兩個女人的對話開門見山,最終作為李慕的心理醫生兼表姐的沈心儀同樣以幾近哀求的語氣說著這樣的話:“我弟弟李慕就拜托你了,他其實是個很好的孩子,如果可以的話請不要丟下他,他的身體和心理狀況都支撐不住分離,這會要了他的命。”

唐躍用覆雜的心情咬了咬唇,不敢給肯定的回答,畢竟她真的不夠了解他,至今他還像一團迷霧,總是摸不透,她也不敢確定自己對他的愛是不是能支撐他們走過一輩子,但是此時此刻她會好好的陪著他,盡自己所能幫助他。

她默默地指了指病房的方向說自己回去陪他了,但明顯有些垂頭喪氣的,她虛抱著他一言不發,將耳朵貼在他的胸口聽著他不規律的心跳,反覆思考自己跟他在一起是不是一個錯誤。
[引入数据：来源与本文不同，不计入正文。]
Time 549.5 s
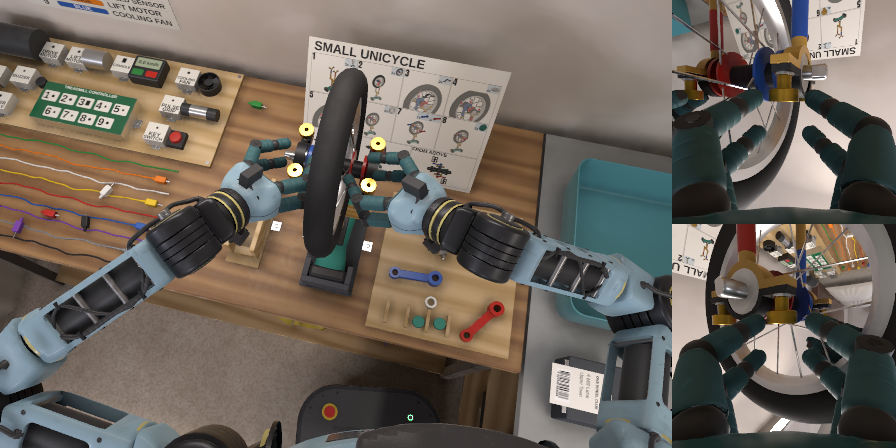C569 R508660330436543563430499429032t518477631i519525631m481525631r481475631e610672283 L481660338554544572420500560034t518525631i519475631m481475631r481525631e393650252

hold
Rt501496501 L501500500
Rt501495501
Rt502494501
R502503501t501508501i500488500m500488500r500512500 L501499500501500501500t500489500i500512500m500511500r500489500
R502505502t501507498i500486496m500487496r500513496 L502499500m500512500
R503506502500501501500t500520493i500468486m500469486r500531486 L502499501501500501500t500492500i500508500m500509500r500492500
李慕那樣善於觀察又敏感的人怎麽會不知道她情緒的變化,扯下那礙事的氧氣面罩溫柔地看著她,即便聲音虛弱還是安慰著懷裏的小女人:“躍躍,我不怕,有你在會努力配合治療的,你相信我好嗎?”

她點點頭終於將心中所想說出了口,隱瞞了許久的她在說出了這樣的話後突然心情舒暢:“慕慕,其實我還真的挺怕的,你別看我平時大大咧咧的,其實我特別膽小,我就怕你出意外。我也知道你有時候心情會不好,看你憋在心裏我看著就難受,所以如果可以的話你也盡量學著說出來好嗎?”

他動了動唇最終說出了“謝謝你”三個字,看著脾氣火爆的她為自己壓下不快耐心地請求他何嘗不心酸。